In devastating, but unsurprising news, the iconic Southern Greater Glider was listed as endangered under federal environment laws last week. Native forest logging, climate change, and bushfires were all named as serious threats to the glider which led to the listing.
The Greater Glider was first listed only 6 years ago as vulnerable. In the Guardian coverage Federal Environment Minister Tanya Plibersek said; States would need to evaluate the new expert advice “to determine if changes to their forest management systems are required”. The listing will have little impact on logging regimes unless the Victorian state government acts to properly protect the species by removing logging coupes scheduled in the glider's key habitat.
Under the Andrews government the Greater Glider has gone from vulnerable, to endangered in just 6 years. Protecting all Greater Glider habitat from logging is essential to saving this iconic species before it's driven further to extinction.
Greater Glider captured by Matt Tomkins at GECO's Easter citizen science camp
Wildlife like the Greater Glider has been in catastrophic decline in the last three decades under state and federal government agreements called ‘Regional Forest Agreements’ (RFAs) which give logging a special exemption from complying with federal environment laws. These dodgy agreements were rolled over in Victoria just a few months after the catastrophic 2019/2020 bushfires which wiped out over two-thirds of the glider’s habitat in East Gippsland. They used the excuse of conducting a Major Event Review which is meant to look at the impact of the fires on ecosystems and species with possible revision of logging practice. 2 and a half years later we are still waiting for the review to be handed down.

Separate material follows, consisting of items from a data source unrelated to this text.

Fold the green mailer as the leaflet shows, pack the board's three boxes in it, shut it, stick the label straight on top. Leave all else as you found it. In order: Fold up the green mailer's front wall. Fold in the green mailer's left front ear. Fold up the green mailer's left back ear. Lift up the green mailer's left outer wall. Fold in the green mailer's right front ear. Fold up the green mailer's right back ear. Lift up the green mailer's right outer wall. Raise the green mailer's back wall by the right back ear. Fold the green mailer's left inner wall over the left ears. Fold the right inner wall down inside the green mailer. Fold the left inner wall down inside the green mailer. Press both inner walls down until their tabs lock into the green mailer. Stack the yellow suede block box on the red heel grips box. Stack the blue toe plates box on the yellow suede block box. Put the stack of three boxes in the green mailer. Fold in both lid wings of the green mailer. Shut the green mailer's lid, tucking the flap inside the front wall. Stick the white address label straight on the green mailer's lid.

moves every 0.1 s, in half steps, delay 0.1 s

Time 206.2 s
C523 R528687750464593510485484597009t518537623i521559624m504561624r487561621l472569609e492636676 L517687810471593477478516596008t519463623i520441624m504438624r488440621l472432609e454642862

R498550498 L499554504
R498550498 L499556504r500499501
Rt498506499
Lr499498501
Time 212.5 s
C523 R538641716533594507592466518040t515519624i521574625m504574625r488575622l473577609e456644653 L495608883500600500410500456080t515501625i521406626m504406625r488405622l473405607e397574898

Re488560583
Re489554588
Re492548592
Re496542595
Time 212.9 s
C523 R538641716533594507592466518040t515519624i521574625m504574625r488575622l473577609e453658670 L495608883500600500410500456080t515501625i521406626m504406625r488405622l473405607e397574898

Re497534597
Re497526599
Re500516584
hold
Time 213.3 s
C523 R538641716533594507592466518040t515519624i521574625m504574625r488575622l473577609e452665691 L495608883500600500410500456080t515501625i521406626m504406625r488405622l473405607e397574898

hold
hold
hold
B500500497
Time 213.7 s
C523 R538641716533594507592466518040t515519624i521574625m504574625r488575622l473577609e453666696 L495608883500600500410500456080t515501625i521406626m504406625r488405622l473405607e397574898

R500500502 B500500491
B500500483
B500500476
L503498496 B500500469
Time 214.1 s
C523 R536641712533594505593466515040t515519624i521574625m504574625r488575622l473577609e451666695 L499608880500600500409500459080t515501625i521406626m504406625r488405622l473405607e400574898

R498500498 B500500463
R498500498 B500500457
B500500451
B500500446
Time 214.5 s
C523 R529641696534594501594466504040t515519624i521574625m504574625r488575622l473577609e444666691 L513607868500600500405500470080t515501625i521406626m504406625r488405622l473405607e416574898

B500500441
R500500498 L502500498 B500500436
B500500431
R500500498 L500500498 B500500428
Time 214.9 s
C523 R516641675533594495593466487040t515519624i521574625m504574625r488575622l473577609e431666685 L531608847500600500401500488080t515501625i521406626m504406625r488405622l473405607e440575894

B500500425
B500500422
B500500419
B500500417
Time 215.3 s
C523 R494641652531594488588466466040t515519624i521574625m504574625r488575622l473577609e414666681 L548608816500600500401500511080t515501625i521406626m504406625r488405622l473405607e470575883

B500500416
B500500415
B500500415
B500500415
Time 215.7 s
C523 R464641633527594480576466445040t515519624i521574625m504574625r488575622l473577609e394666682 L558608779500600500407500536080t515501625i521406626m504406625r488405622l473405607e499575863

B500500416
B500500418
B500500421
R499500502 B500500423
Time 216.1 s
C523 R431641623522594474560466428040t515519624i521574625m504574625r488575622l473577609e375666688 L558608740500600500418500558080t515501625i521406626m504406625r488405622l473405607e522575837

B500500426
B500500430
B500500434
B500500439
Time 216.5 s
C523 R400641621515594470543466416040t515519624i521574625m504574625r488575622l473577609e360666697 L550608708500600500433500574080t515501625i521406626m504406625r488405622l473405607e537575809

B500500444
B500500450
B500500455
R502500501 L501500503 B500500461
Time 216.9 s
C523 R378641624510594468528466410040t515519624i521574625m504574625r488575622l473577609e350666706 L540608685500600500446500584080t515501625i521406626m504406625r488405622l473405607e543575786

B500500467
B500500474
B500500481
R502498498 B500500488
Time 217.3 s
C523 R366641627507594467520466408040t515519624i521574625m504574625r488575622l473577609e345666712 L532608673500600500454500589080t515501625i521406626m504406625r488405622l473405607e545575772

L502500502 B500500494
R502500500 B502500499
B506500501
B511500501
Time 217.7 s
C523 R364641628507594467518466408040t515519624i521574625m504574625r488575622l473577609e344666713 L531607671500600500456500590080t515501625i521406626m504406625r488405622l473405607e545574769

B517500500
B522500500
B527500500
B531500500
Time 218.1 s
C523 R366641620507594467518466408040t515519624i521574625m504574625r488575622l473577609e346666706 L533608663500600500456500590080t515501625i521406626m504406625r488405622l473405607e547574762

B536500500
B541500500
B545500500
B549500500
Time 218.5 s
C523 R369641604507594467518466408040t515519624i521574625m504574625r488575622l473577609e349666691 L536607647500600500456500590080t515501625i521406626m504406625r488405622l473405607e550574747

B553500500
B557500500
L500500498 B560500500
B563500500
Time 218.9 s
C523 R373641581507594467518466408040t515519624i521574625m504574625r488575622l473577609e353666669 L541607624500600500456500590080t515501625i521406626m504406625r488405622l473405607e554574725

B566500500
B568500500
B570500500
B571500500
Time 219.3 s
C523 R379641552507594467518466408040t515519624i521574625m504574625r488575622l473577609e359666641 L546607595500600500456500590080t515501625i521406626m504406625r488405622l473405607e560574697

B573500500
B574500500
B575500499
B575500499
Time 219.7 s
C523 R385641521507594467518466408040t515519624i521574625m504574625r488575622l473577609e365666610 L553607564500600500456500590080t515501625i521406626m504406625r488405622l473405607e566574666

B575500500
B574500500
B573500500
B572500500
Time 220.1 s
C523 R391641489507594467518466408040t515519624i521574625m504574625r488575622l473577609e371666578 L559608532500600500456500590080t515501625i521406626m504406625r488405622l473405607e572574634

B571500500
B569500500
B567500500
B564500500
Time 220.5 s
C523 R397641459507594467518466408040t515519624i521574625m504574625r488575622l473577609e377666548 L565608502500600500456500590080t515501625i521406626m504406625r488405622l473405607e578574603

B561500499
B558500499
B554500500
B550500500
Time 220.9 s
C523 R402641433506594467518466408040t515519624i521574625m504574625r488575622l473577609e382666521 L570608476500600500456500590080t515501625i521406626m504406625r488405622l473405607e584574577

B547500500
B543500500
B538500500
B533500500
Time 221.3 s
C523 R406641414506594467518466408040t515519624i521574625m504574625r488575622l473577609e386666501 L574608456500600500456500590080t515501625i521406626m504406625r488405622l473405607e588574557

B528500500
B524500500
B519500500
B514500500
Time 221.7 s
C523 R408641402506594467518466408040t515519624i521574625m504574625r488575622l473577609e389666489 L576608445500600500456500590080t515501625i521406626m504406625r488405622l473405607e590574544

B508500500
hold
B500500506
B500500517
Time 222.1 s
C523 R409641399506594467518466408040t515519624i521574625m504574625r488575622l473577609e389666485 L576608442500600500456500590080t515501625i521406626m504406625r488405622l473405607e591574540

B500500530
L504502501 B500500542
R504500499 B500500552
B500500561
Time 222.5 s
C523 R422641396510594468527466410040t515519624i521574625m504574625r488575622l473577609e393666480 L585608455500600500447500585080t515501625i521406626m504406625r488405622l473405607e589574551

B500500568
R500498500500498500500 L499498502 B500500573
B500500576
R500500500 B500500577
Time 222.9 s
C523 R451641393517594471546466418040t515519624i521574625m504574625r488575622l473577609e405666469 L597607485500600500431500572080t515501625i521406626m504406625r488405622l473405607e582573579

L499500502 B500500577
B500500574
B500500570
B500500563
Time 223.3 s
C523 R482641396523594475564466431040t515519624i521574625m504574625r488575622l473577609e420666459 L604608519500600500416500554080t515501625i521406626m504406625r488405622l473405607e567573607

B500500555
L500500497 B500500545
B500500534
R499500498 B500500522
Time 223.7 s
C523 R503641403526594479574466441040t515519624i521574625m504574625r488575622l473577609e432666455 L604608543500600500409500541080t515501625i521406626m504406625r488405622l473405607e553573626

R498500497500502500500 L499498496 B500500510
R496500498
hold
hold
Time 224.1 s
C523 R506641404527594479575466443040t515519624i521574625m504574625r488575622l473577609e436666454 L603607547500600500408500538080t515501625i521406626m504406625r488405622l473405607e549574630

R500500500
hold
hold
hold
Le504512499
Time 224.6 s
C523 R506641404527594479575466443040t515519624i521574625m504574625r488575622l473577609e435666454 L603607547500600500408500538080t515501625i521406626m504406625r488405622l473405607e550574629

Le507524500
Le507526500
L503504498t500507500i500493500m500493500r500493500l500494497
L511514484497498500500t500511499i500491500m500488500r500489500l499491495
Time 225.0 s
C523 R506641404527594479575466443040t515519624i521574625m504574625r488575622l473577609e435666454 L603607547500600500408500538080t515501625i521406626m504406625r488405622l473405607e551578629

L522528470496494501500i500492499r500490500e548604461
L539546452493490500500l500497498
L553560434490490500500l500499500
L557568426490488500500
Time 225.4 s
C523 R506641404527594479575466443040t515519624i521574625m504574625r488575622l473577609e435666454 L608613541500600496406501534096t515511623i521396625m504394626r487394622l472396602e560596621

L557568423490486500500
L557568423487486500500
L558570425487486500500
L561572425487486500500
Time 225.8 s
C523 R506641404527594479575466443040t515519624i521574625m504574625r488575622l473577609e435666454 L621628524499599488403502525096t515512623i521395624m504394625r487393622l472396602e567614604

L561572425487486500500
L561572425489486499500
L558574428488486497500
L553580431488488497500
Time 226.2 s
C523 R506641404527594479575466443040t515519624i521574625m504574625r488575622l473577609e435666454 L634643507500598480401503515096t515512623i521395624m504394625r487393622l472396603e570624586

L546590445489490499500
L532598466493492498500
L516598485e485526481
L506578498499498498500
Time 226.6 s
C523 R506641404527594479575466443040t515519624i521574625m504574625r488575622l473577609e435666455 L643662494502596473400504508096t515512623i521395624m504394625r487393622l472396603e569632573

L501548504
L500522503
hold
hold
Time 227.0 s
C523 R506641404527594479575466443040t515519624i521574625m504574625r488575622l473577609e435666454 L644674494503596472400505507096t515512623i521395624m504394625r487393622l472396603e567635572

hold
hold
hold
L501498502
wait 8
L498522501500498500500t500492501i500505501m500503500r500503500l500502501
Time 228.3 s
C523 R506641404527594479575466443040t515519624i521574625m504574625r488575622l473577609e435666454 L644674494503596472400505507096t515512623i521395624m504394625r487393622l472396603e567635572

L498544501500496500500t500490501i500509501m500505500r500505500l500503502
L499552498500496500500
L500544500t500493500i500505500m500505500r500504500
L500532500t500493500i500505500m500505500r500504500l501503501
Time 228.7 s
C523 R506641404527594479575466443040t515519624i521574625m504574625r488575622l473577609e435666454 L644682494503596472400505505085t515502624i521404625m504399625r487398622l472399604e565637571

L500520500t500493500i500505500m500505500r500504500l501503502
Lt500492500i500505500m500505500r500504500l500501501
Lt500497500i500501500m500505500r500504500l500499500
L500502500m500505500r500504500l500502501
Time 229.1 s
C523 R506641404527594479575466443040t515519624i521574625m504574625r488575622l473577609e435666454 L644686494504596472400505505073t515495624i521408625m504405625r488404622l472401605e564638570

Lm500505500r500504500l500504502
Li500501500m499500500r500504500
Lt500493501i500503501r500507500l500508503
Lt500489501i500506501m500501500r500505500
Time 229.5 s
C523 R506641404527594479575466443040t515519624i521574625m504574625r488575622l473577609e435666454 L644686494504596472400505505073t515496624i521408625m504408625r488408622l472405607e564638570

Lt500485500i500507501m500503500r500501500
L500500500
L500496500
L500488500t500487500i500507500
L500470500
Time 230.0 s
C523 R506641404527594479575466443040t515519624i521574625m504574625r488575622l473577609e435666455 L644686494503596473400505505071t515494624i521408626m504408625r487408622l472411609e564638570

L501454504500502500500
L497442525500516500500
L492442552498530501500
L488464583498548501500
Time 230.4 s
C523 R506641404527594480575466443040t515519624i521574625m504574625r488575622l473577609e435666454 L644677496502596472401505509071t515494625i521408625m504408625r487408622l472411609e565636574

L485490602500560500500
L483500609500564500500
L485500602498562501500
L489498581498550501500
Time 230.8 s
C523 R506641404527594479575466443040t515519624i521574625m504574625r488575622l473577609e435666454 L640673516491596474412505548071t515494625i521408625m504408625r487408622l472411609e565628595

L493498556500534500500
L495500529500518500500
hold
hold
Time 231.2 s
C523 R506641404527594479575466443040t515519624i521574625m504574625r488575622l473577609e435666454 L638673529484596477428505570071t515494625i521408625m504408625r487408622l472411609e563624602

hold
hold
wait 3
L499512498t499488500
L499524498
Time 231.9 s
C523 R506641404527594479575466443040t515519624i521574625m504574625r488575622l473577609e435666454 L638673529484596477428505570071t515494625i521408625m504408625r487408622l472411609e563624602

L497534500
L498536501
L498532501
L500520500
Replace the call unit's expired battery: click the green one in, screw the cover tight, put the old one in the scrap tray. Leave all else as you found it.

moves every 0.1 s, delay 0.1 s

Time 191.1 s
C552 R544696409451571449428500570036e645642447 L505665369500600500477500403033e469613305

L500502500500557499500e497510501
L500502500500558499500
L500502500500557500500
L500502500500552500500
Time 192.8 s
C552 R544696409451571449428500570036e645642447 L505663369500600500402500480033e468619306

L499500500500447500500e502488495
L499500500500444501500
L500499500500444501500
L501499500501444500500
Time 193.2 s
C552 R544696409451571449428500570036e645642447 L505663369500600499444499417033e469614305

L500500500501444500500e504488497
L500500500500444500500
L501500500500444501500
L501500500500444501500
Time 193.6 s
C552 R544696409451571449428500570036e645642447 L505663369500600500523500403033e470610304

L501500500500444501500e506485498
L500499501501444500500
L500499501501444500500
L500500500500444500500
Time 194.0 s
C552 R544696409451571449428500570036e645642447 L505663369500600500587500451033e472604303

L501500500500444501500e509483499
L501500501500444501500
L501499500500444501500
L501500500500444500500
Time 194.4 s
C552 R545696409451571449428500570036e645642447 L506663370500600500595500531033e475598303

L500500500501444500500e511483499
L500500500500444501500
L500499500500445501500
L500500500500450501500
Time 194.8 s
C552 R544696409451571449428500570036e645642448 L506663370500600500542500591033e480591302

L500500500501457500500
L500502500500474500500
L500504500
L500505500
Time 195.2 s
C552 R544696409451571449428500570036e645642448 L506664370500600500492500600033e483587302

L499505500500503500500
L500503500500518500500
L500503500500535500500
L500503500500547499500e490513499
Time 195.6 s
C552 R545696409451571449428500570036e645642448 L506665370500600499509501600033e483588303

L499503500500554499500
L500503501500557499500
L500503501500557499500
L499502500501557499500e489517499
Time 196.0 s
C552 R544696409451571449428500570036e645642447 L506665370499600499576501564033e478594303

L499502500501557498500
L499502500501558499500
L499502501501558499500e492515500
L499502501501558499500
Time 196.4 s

Meanwhile the Andrews state government has done nothing to curb the collapse of Greater Gliders, and continued to fuel their decline by logging some of the few remaining refuge areas for the glider after the fires. In November 2019 the Victorian state government released a long awaited action statement for the Greater Glider which was meant to provide further protection. Instead the action statement proposed prescriptions which still allow logging where Greater Gliders are found, weakening existing East Gippsland prescriptions used by GECO citizen scientists for over a decade that protect areas where very high numbers of gliders are found (more than 10 in a kilometre). One of the key measures in the statement to save the glider was new reserves in East Gippsland - but the areas set aside had very low detections of Greater Gliders. What's the point in an action statement, that doesn't take any action then?
The areas that were protected (called Immediate Protection Areas or IPAs), while high in biodiversity values, didn't include some of the best Greater Glider habitat in East Gippsland - the Errinundra and Bendoc forest region. Only a few months after the Action Statement was announced, the devastating fires tore through eastern Victoria, impacting more than 90% of the newly protected areas, leaving no measures or protections in place for Greater Gliders in East Gippsland. Today, critical unburnt refuges are still open for logging despite all of this knowledge.
Majestic forests in Errinundra - critical habitat for the Greater Glider, still scheduled for logging
Recently a landmark court case put forward by Wildlife of the Central Highlands (WOTCH) and represented by Environmental Justice Australia (EJA), took the state-owned logging company VicForests to court over their continued logging of bushfire affected threatened species habitat. The trial finished on March 29, and until they receive a judgement the case is the only thing holding the bulldozers back from Greater Glider refuges in Errinundra.
WOTCH are arguing that VicForests hasn't complied with legal obligations under the Precautionary Principle, by failing to take into consideration the impacts of the fires on threatened species habitat in East Gippsland and the Central Highlands. Nor have they taken necessary action to address the risks of serious and irreversible damage to wildlife, and that logging continued in areas which are critical for the survival of the species subject to the case, the Greater Glider, Sooty and Powerful Owl, and the Smoky Mouse.
White-morph Greater Glider in the Central Highlands of Victoria - Photo credit: Justin Cally
During the trial it was revealed that both VicForests' and WOTCH’s Greater Glider experts agree that logging should not go ahead in East Gippsland, particularly in the Bendoc/Errinundra forest region which has long been identified as a critical refuge for the Greater Glider. Both experts also agreed that VicForests logging practices are inadequate to address risk of serious and irreversible harm to threatened species following the fires. Continued logging will have catastrophic impacts on the species like the Greater Glider which is highly likely to go extinct in the next 40 years if immediate action by the states is not pursued.
What's clear now is that the Andrews government must urgently act to protect the Greater Glider by cancelling all planned logging in glider habitat. The federal government must move to abolish the disastrous Regional Forest Agreements, which have fuelled the decline of wildlife like the Greater Glider for decades.